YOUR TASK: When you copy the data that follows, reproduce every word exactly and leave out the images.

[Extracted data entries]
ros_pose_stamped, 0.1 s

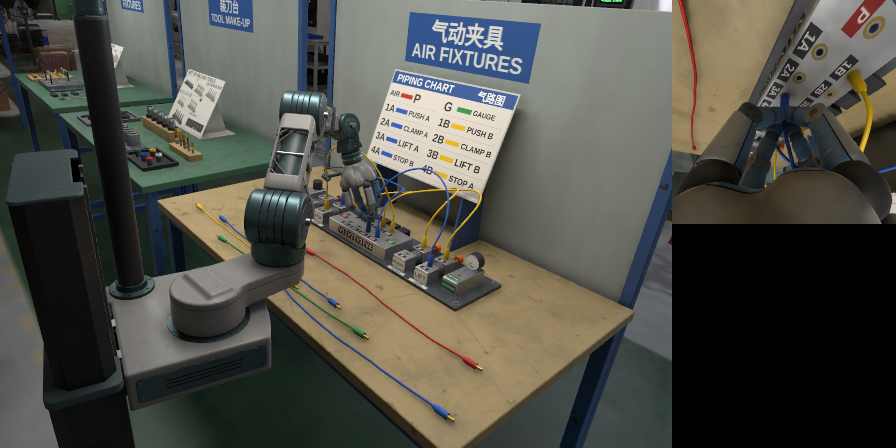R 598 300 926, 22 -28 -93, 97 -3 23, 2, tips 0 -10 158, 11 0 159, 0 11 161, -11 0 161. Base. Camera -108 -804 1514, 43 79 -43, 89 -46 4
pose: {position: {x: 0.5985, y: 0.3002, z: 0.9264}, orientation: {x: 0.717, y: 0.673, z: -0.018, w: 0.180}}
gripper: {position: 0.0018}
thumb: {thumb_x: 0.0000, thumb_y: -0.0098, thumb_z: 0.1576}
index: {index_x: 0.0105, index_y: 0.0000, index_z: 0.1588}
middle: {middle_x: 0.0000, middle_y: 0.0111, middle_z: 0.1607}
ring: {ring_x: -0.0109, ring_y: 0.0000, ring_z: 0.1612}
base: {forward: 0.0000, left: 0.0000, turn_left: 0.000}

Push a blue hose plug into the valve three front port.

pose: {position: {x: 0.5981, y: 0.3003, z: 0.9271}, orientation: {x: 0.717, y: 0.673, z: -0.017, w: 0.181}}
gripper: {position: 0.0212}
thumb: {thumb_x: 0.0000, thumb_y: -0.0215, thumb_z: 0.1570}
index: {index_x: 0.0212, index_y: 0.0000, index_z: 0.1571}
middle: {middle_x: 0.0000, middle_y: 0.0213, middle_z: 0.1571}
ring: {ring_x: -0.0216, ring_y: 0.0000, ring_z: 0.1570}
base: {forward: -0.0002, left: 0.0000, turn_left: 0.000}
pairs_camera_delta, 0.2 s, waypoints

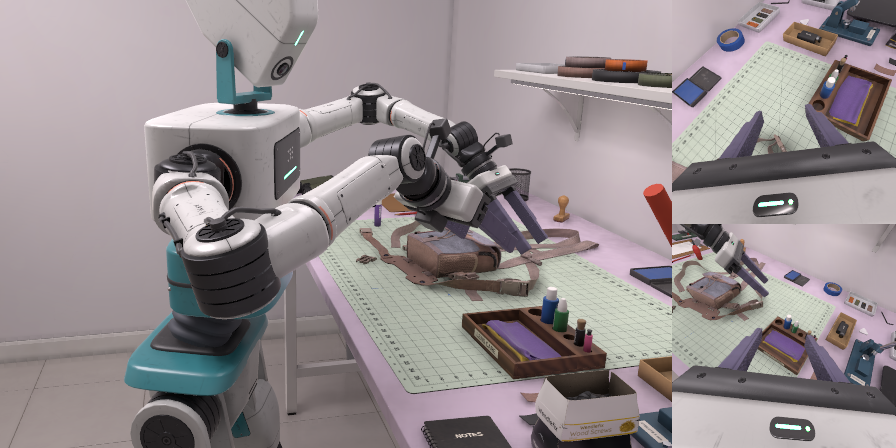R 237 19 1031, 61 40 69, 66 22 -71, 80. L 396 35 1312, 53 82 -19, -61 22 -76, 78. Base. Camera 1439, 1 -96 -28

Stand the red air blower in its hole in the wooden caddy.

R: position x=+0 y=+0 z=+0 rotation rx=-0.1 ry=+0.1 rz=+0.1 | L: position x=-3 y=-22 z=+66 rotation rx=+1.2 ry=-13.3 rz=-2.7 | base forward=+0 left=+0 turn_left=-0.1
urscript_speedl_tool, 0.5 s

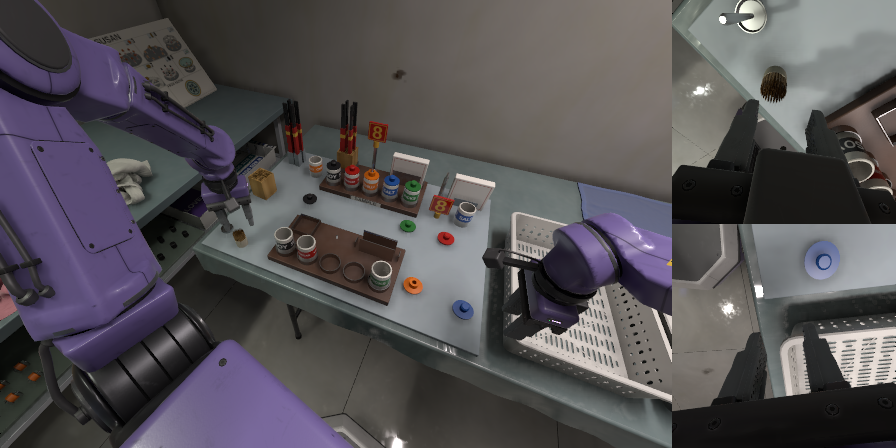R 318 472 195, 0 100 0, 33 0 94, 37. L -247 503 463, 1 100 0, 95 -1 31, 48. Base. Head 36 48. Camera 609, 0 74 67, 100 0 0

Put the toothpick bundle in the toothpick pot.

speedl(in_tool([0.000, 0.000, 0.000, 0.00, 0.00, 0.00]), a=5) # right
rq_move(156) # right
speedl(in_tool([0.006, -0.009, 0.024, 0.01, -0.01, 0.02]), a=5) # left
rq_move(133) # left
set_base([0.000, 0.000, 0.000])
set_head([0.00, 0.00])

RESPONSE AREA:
ros_pose_stamped, 0.1 s

R 598 300 926, 22 -28 -93, 97 -3 23, 2, tips 0 -10 158, 11 0 159, 0 11 161, -11 0 161. Base. Camera -108 -804 1514, 43 79 -43, 89 -46 4
pose: {position: {x: 0.5985, y: 0.3002, z: 0.9264}, orientation: {x: 0.717, y: 0.673, z: -0.018, w: 0.180}}
gripper: {position: 0.0018}
thumb: {thumb_x: 0.0000, thumb_y: -0.0098, thumb_z: 0.1576}
index: {index_x: 0.0105, index_y: 0.0000, index_z: 0.1588}
middle: {middle_x: 0.0000, middle_y: 0.0111, middle_z: 0.1607}
ring: {ring_x: -0.0109, ring_y: 0.0000, ring_z: 0.1612}
base: {forward: 0.0000, left: 0.0000, turn_left: 0.000}

Push a blue hose plug into the valve three front port.

pose: {position: {x: 0.5981, y: 0.3003, z: 0.9271}, orientation: {x: 0.717, y: 0.673, z: -0.017, w: 0.181}}
gripper: {position: 0.0212}
thumb: {thumb_x: 0.0000, thumb_y: -0.0215, thumb_z: 0.1570}
index: {index_x: 0.0212, index_y: 0.0000, index_z: 0.1571}
middle: {middle_x: 0.0000, middle_y: 0.0213, middle_z: 0.1571}
ring: {ring_x: -0.0216, ring_y: 0.0000, ring_z: 0.1570}
base: {forward: -0.0002, left: 0.0000, turn_left: 0.000}
pairs_camera_delta, 0.2 s, waypoints

R 237 19 1031, 61 40 69, 66 22 -71, 80. L 396 35 1312, 53 82 -19, -61 22 -76, 78. Base. Camera 1439, 1 -96 -28

Stand the red air blower in its hole in the wooden caddy.

R: position x=+0 y=+0 z=+0 rotation rx=-0.1 ry=+0.1 rz=+0.1 | L: position x=-3 y=-22 z=+66 rotation rx=+1.2 ry=-13.3 rz=-2.7 | base forward=+0 left=+0 turn_left=-0.1
urscript_speedl_tool, 0.5 s

R 318 472 195, 0 100 0, 33 0 94, 37. L -247 503 463, 1 100 0, 95 -1 31, 48. Base. Head 36 48. Camera 609, 0 74 67, 100 0 0

Put the toothpick bundle in the toothpick pot.

speedl(in_tool([0.000, 0.000, 0.000, 0.00, 0.00, 0.00]), a=5) # right
rq_move(156) # right
speedl(in_tool([0.006, -0.009, 0.024, 0.01, -0.01, 0.02]), a=5) # left
rq_move(133) # left
set_base([0.000, 0.000, 0.000])
set_head([0.00, 0.00])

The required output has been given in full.